Wireless Access

 View Only
Expand all | Collapse all

AAA Dead Timers

This thread has been viewed 55 times
  • 1.  AAA Dead Timers

    Posted Sep 22, 2025 06:58 AM

    I've logged a TAC call about this but I'm getting nowhere and this is the second time I've logged it. 

    We have two clusters (A/B and C/D) and four ClearPass servers (CPPM-A1, A2, B1 and B2). Due to work at our data centre last week, we disabled clusters A and C and failed over to B and D. CPPM-A1 and A2 were also switched off and the router ports disabled. #

    We identified that the controllers were still trying to send authentication requests to the ClearPass servers which are off. The AAA dead timer is set to 10 minutes.

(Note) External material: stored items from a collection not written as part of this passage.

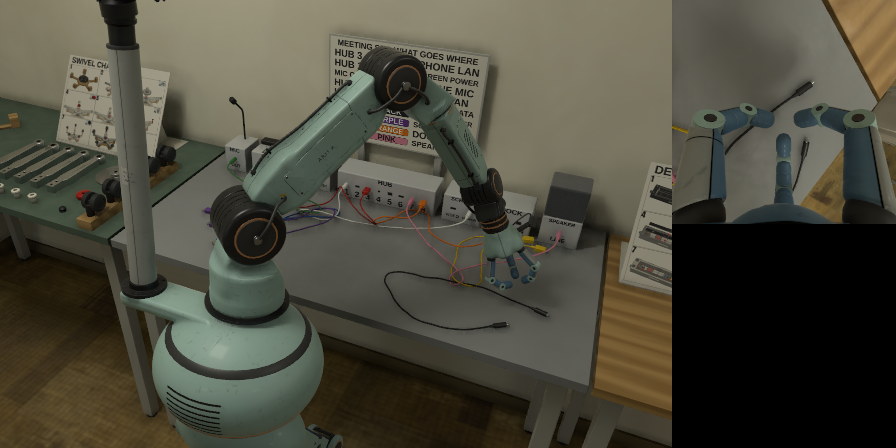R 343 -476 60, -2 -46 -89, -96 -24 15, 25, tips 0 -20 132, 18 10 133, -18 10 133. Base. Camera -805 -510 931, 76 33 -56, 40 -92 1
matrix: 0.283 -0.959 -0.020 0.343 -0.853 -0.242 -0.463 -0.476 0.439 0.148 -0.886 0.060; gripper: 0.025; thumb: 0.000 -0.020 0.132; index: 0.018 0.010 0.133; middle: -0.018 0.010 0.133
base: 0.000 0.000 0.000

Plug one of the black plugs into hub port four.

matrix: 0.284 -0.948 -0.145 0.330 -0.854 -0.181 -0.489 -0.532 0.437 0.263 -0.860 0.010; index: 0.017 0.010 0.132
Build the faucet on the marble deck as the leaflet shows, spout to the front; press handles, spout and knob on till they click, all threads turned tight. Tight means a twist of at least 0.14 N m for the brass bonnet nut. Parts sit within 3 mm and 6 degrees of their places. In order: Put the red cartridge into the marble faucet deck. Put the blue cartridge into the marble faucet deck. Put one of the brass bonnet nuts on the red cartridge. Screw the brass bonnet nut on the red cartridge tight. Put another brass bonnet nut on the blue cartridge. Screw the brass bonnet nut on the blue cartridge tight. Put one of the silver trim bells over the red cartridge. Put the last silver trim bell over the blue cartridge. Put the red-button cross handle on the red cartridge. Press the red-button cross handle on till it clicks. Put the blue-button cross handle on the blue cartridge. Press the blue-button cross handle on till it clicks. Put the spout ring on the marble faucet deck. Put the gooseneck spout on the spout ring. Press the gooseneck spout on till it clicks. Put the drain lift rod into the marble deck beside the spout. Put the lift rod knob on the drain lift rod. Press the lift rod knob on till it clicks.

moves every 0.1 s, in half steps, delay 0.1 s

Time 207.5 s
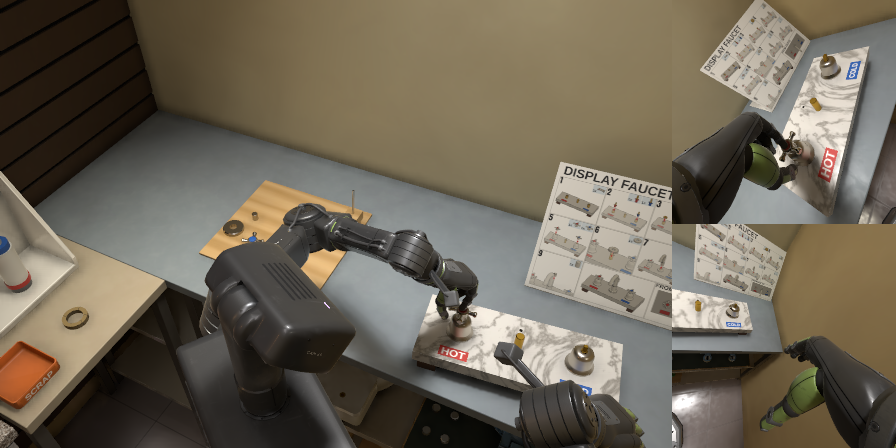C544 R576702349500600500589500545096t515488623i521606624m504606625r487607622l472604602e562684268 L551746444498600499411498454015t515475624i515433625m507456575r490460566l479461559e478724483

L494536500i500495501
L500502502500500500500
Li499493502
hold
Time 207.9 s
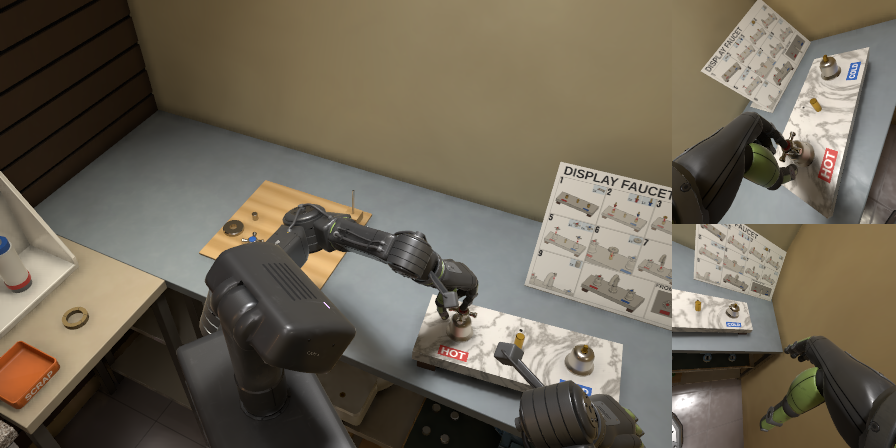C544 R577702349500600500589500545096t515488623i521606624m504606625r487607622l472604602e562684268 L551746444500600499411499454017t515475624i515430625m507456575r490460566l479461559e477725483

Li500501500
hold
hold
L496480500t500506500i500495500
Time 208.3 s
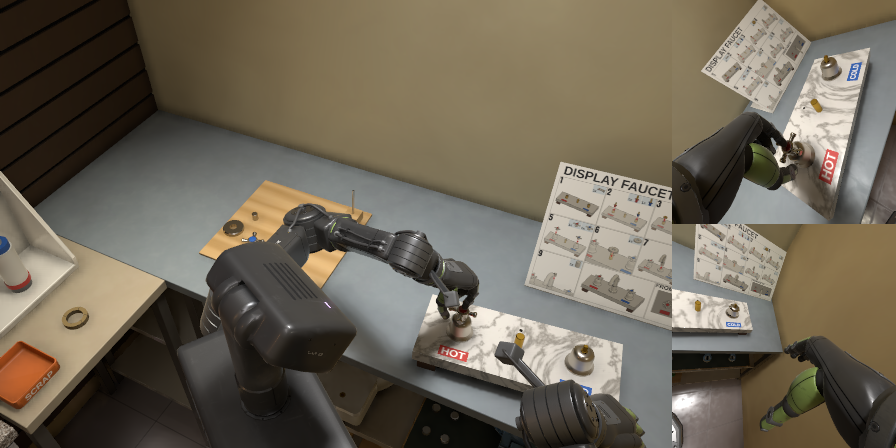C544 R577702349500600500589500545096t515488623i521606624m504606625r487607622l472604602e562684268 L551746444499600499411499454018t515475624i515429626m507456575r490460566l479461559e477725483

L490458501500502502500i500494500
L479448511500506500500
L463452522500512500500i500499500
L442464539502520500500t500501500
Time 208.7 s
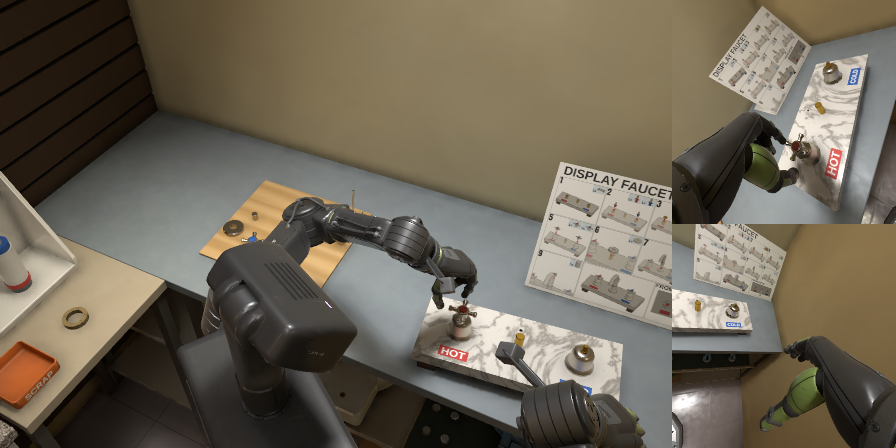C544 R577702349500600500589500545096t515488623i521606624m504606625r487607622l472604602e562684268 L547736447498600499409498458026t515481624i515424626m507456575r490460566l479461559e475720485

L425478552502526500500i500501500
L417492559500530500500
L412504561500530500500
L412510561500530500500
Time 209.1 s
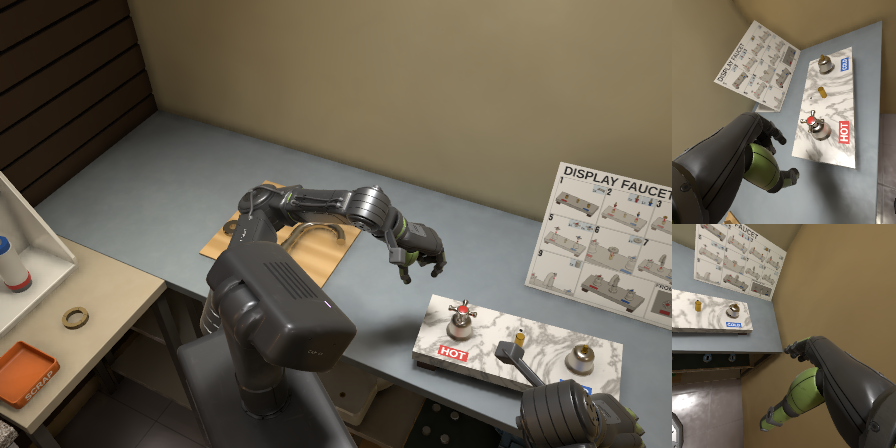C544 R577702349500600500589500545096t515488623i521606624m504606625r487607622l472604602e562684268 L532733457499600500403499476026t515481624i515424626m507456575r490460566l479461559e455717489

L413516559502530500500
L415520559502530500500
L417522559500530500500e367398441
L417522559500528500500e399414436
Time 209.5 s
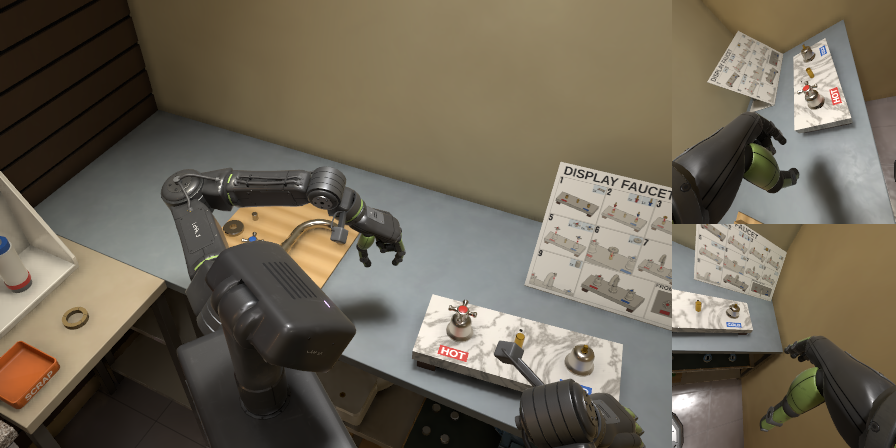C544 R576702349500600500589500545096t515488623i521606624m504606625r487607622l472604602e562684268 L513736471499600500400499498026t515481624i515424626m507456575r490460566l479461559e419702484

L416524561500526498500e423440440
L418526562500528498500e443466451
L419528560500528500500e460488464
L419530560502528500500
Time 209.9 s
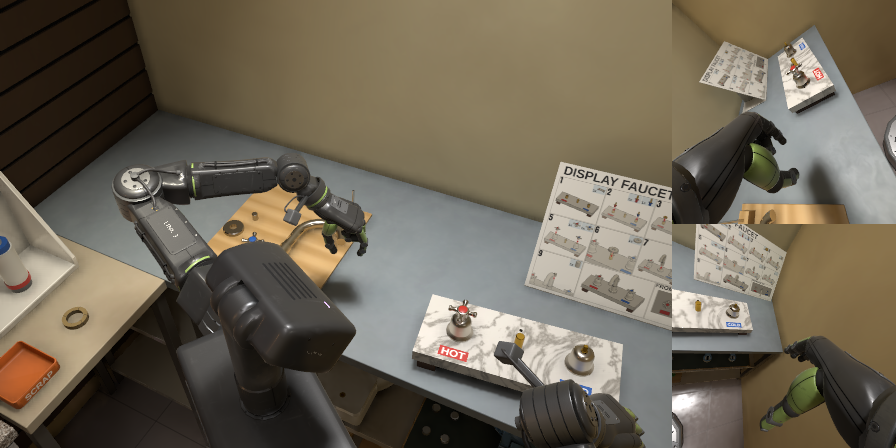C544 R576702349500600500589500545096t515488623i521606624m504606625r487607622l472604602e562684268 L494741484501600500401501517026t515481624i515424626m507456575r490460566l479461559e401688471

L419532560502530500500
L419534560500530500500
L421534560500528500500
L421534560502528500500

    (MM-8B) [mynode] #show aaa timers

     Global User idle timeout = 300 seconds

    Auth Server dead time = 10 minutes

    Logon user lifetime = 5 minutes

    User Interim stats frequency = 600 seconds

    My understanding is that after the 10 minutes has elapsed, authentication requests should not be sent to the "dead" ClearPass servers, however, that doesn't seem to be occurring.

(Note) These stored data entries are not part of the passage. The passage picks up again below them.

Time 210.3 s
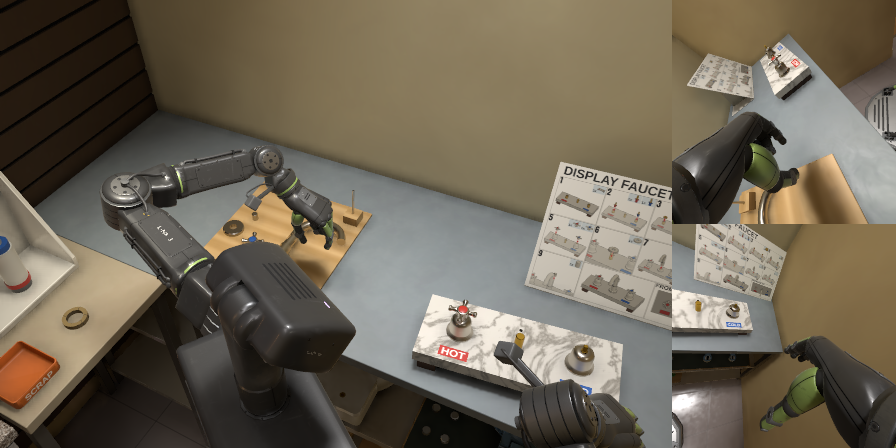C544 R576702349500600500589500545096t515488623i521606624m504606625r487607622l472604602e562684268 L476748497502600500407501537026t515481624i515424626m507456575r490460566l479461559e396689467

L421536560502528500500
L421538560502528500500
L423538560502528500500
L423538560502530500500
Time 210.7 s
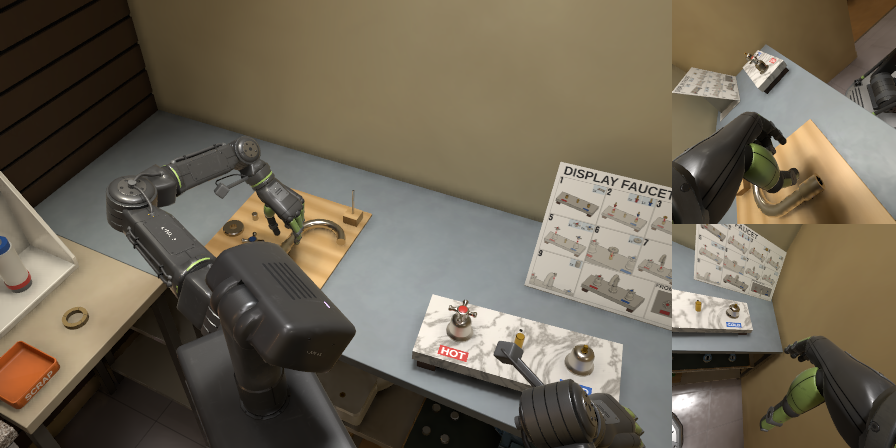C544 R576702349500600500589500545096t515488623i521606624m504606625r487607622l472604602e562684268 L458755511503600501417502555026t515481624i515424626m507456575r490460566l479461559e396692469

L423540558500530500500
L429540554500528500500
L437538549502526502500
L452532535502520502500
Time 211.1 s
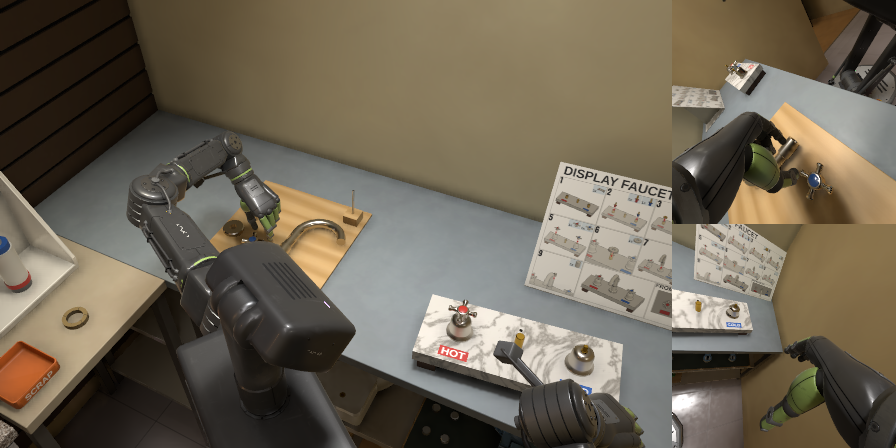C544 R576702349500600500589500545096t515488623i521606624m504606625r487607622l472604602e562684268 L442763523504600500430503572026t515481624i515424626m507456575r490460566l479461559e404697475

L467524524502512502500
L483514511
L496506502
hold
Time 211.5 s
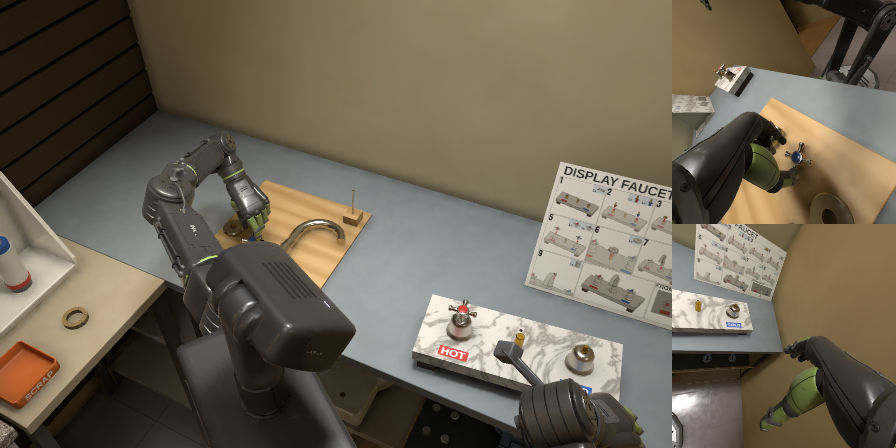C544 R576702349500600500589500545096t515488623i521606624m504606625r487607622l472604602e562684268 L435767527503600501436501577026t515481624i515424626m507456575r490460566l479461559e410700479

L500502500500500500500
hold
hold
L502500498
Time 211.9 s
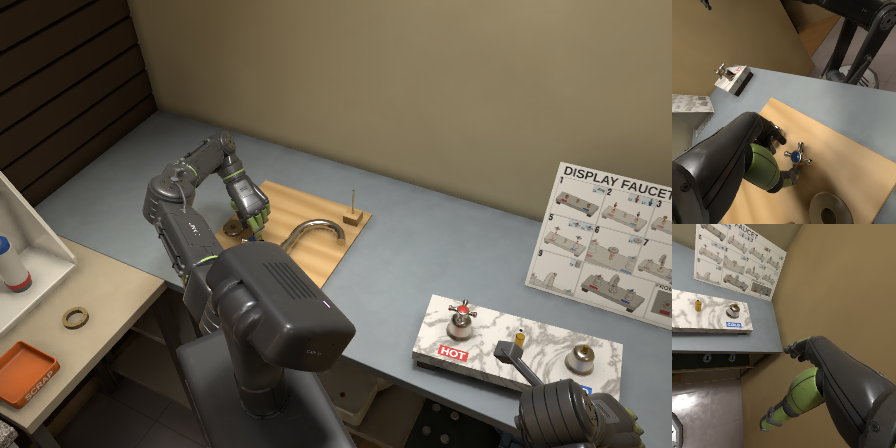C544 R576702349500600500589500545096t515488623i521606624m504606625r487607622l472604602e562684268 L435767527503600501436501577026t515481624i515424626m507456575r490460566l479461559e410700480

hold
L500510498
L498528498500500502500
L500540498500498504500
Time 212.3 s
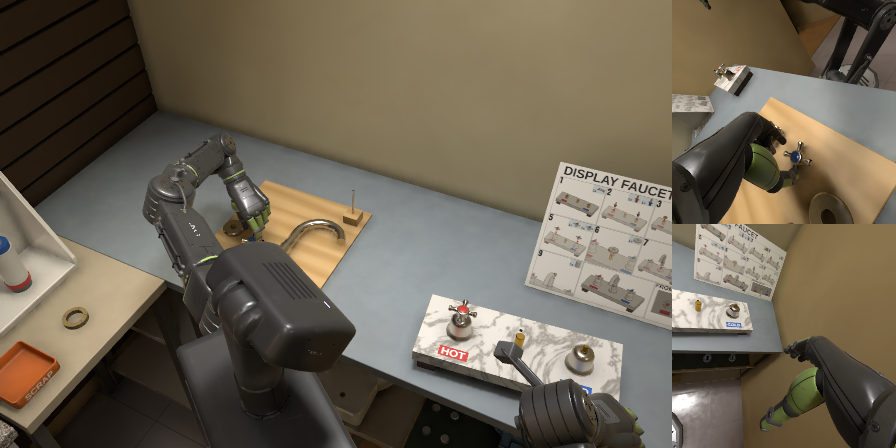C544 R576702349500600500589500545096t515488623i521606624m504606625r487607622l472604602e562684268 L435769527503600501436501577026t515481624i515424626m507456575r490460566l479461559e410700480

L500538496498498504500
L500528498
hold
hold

    Sep 18 08:49:03 2025  dot1x-proc:2[9451]: <124004> <9451> <DBUG> |dot1x-proc:2|  aal_auth_raw (1322)(INC) : os_auths 1, s cppm-a2 type 2 inservice 1 markedD 0 sg_name cppm_srvgrp
    Sep 18 08:49:03 2025  dot1x-proc:2[9451]: <124004> <9451> <DBUG> |dot1x-proc:2|  aal_auth_raw (1325)(INC) : os_reqs 8, s cppm-a2 type 2 inservice 1 markedD 0 

    Sep 18 08:49:03 2025  dot1x-proc:1[9448]: <124004> <9448> <DBUG> |dot1x-proc:1|  aal_auth_raw (1322)(INC) : os_auths 2, s cppm-a2 type 2 inservice 1 markedD 0 sg_name cppm_srvgrp
    Sep 18 08:49:03 2025  dot1x-proc:1[9448]: <124004> <9448> <DBUG> |dot1x-proc:1|  aal_auth_raw (1325)(INC) : os_reqs 9, s cppm-a2 type 2 inservice 1 markedD 0 

    Sep 18 08:49:04 2025  dot1x-proc:2[9451]: <121004> <9451> <WARN> |dot1x-proc:2| |aaa| RADIUS server cppm-a2 server-group cppm-6.11_srvgrp --IPaddress-1812 timeout for client=MACaddress auth method 802.1x
    Sep 18 08:49:04 2025  dot1x-proc:2[9451]: <138236> <9451> <DBUG> |dot1x-proc:2|  wpa3 0 wpa2 1 wpa 0 apape 2ptk 0 gtk 0 onlyptk 0 newauth 0 psk 0 wired 2

    Sep 18 08:49:05 2025  authmgr[8790]: <121004> <8790> <WARN> |authmgr| |aaa| RADIUS server cppm-a2 server-group cppm_srvgrp --IPAddress-1812 timeout for client=MACaddress auth method MAC


    We're running 8.10.0.19. Has anyone else seen this?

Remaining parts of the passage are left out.